Thale Cress en serre

Reproduction du thale cress dans des conditions de laboratoire en serre. Crédit : Institut Max Planck de biologie de Tübingen.

Une nouvelle perspective sur la théorie classique de l’évolution

Les scientifiques ont découvert que les différents types de protéines autour desquelles l’ADN est enroulé dans le noyau de la cellule sont fortement corrélés avec l’apparition de mutations. “Cela nous donne une bonne idée de ce qui se passe, de sorte que nous pouvons prédire quels gènes sont plus susceptibles de muter que d’autres”, déclare Monroe.

Weigel a souligné combien les résultats étaient totalement inattendus à la lumière de la théorie classique de l’évolution : “On sait depuis longtemps qu’au cours de l’évolution, certaines régions du génome accumulent plus de mutations que d’autres.
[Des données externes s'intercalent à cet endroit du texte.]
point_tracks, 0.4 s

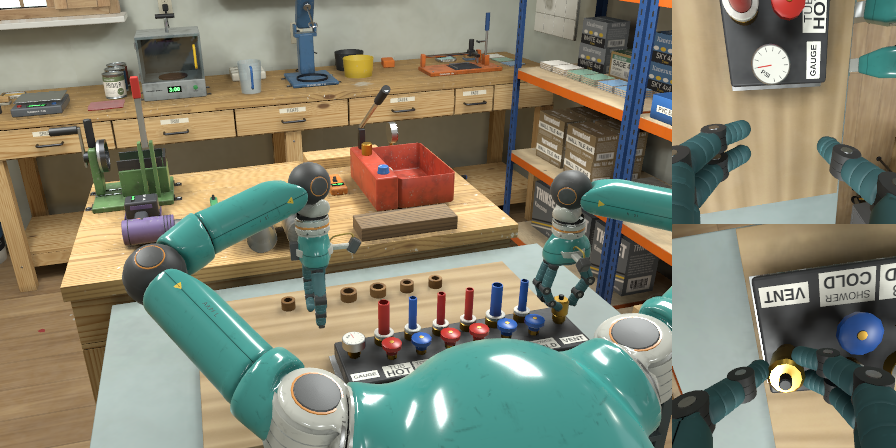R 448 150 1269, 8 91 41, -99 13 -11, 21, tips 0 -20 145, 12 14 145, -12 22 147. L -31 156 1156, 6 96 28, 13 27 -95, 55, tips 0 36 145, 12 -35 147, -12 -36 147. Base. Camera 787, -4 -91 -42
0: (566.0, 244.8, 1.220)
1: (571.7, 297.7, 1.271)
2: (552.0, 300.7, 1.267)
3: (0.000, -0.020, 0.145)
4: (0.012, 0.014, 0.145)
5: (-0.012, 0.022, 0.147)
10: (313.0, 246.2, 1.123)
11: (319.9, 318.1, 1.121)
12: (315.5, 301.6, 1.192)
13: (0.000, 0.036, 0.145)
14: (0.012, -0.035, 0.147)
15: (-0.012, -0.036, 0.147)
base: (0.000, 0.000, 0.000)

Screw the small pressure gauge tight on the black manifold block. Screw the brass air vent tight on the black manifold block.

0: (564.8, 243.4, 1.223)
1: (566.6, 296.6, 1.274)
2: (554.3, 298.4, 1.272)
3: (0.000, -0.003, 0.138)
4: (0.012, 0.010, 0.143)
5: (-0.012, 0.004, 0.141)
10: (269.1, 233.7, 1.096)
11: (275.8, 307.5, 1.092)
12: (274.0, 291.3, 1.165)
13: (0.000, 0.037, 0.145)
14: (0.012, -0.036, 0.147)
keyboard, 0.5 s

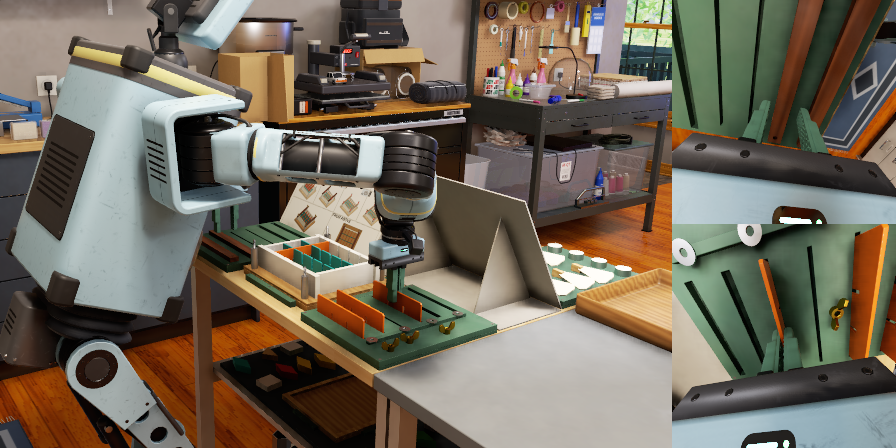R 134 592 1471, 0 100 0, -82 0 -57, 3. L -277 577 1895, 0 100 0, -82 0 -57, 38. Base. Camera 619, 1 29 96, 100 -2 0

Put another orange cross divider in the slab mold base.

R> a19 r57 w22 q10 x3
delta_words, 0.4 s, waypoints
À première vue, ce que nous avons découvert semblait contredire l’idée reçue selon laquelle cela reflète simplement la sélection naturelle qui élimine la plupart des mutations avant qu’elles ne puissent être observées”, explique-t-il. Cependant, malgré la répartition inégale des mutations dans un génome typique, les régions importantes n’en sont pas entièrement dépourvues, et ces régions peuvent donc également évoluer, bien qu’à un rythme plus lent que les autres parties du génome.
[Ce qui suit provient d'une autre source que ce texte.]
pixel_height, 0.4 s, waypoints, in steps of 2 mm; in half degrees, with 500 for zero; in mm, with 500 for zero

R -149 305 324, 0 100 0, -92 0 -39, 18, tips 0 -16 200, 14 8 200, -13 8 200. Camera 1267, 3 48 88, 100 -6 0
Utilisations futures dans l’élevage et la recherche médicale

“La plante a évolué d’une manière à protéger ses gènes les plus importants de la mutation”, dit Monroe. “C’est passionnant parce que nous pourrions même utiliser ces découvertes pour réfléchir à la façon de protéger les gènes humains de la mutation.” À l’avenir, on pourrait les utiliser pour prédire quels gènes sont les meilleures cibles pour la reproduction parce qu’ils évoluent rapidement, ou lesquels sont les plus susceptibles de provoquer des maladies chez l’homme.
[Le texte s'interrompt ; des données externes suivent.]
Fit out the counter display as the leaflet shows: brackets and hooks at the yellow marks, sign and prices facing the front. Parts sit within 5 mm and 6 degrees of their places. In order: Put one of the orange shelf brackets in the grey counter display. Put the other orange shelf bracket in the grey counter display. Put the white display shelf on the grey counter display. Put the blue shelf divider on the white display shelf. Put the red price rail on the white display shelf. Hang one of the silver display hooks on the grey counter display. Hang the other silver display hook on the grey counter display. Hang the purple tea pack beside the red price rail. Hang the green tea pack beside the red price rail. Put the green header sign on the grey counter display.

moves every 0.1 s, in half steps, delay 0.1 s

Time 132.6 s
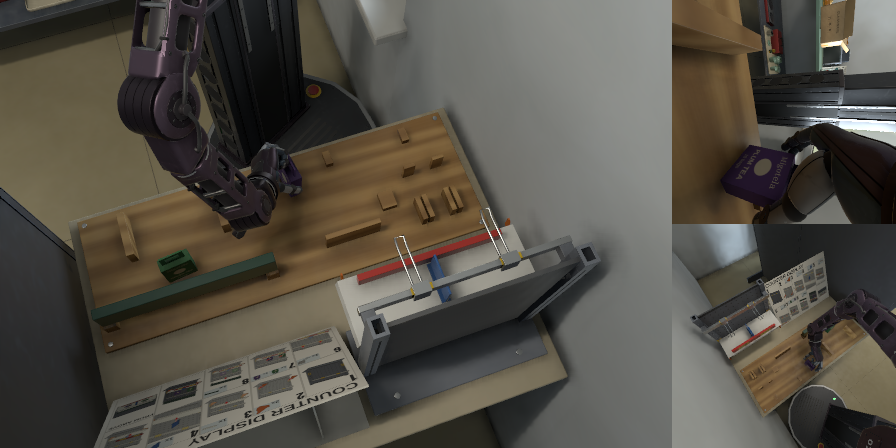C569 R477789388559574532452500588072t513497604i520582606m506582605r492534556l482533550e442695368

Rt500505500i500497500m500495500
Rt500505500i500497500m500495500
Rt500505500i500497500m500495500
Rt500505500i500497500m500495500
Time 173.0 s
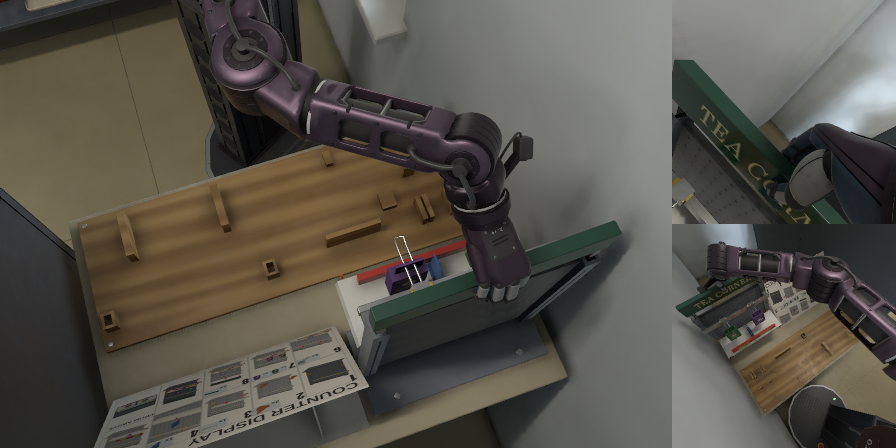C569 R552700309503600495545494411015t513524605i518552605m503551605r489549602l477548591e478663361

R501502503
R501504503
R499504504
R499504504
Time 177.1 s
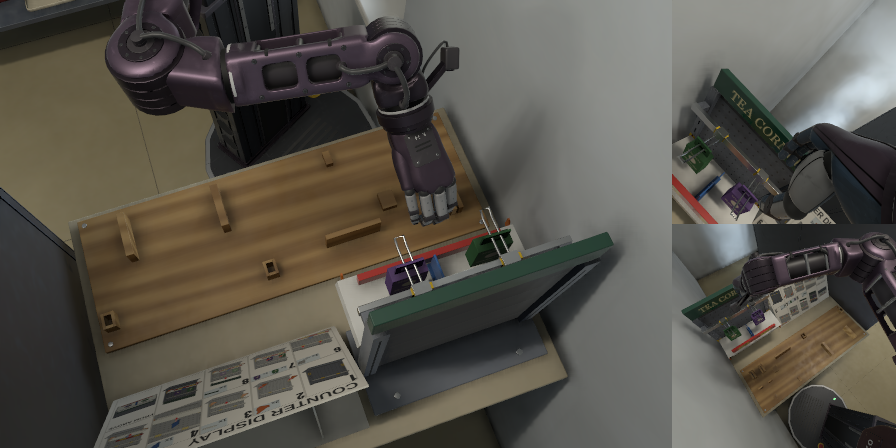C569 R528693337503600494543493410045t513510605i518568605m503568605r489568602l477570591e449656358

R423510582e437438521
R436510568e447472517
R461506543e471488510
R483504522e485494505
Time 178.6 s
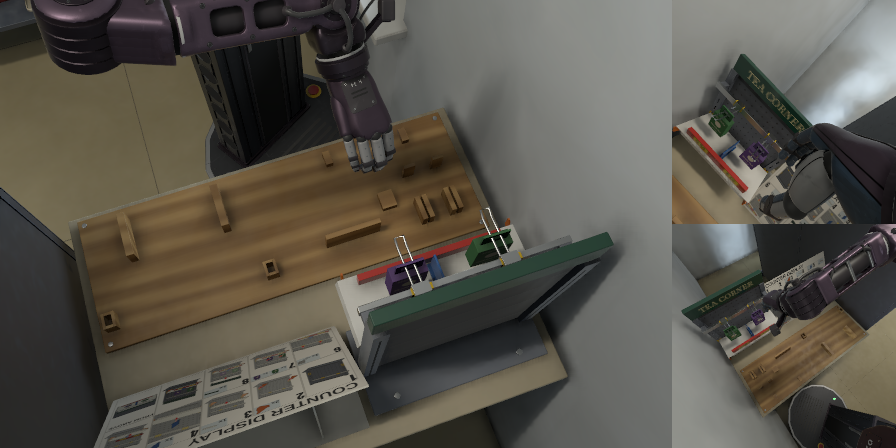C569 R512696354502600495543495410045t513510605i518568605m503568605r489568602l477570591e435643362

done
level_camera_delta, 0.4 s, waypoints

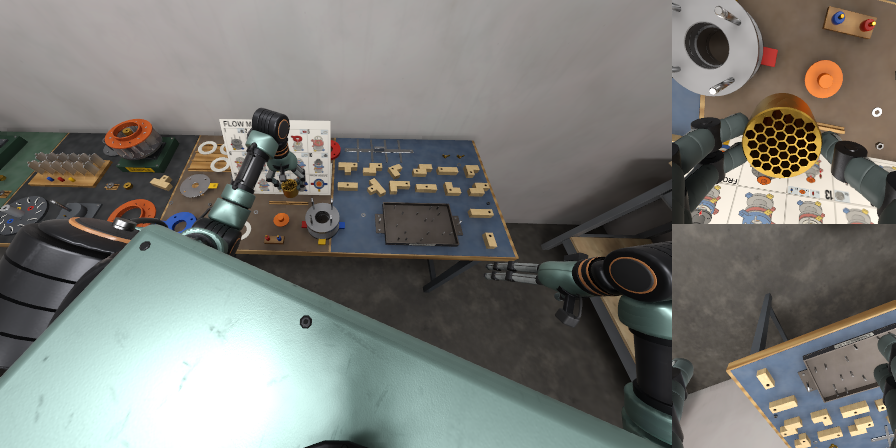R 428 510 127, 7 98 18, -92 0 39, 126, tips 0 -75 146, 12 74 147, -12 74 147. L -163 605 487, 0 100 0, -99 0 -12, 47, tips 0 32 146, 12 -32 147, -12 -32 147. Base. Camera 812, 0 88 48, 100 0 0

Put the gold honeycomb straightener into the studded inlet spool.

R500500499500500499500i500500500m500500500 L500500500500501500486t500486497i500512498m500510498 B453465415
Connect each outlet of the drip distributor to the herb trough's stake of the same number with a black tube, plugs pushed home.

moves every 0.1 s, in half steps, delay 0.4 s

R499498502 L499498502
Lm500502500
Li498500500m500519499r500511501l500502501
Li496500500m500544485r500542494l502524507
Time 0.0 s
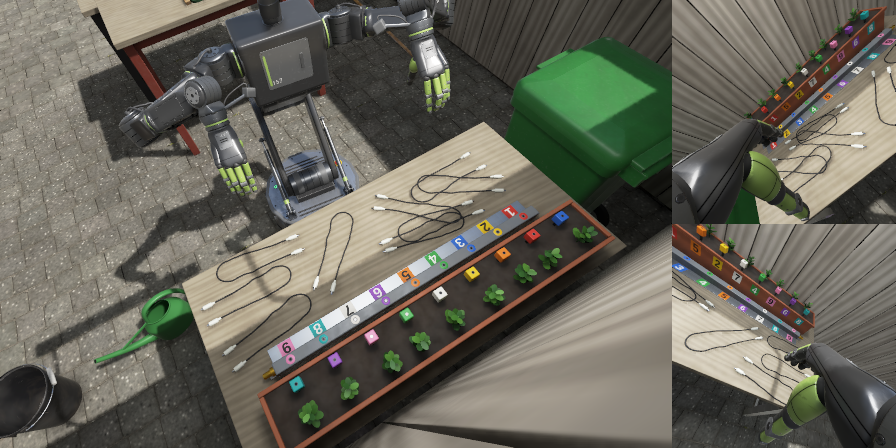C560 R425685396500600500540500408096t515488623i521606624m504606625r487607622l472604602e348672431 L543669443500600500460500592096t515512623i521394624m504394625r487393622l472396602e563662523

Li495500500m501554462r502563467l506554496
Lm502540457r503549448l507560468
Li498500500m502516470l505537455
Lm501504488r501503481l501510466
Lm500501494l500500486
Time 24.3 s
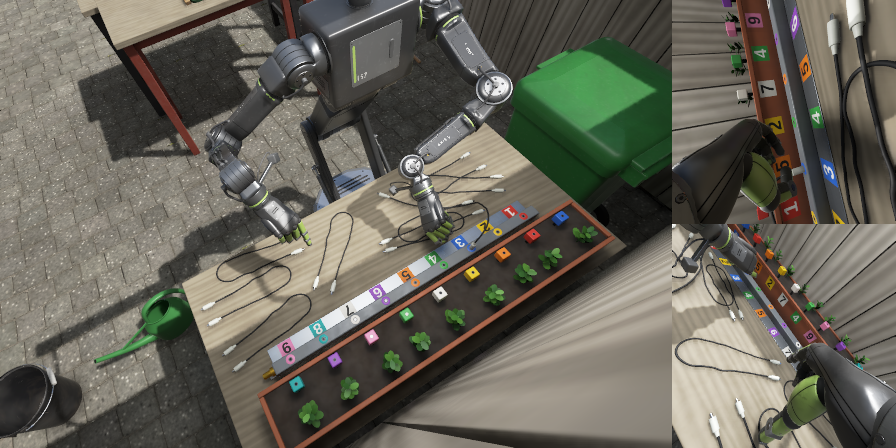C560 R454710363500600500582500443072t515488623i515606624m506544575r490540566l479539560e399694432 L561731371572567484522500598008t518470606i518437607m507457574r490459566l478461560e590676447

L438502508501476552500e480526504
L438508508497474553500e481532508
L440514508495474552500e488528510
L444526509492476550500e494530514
Référence : “Le biais de mutation reflète la sélection naturelle chez Arabidopsis”.thaliana” par J. Grey Monroe, Thanvi Srikant, Pablo Carbonell-Bejerano, Claude Becker, Mariele Lensink, Moises Exposito-Alonso, Marie Klein, Julia Hildebrandt, Manuela Neumann, Daniel Kliebenstein, Mao-Lun Weng, Eric Imbert, Jon Ågren, Matthew T. Rutter, Charles B. Fenster et Detlef Weigel, 12 janvier 2022, Nature.
DOI: 10.1038/s41586-021-04269-6

La plupart des travaux ont été réalisés à l’Institut Max Planck de biologie (anciennement Institut Max Planck de biologie du développement), et ils se poursuivent à présent dans cet établissement et à l’UC Davis. Des chercheurs de la Carnegie Institution for Science, de l’université de Stanford, de la Westfield State University, de l’université de Montpellier, de l’université d’Uppsala, du College of Charleston et de la South Dakota State University ont également contribué à ces travaux. Le financement a été assuré par la Société Max Planck, avec des fonds supplémentaires de la National Science Foundation et de la German Research Foundation.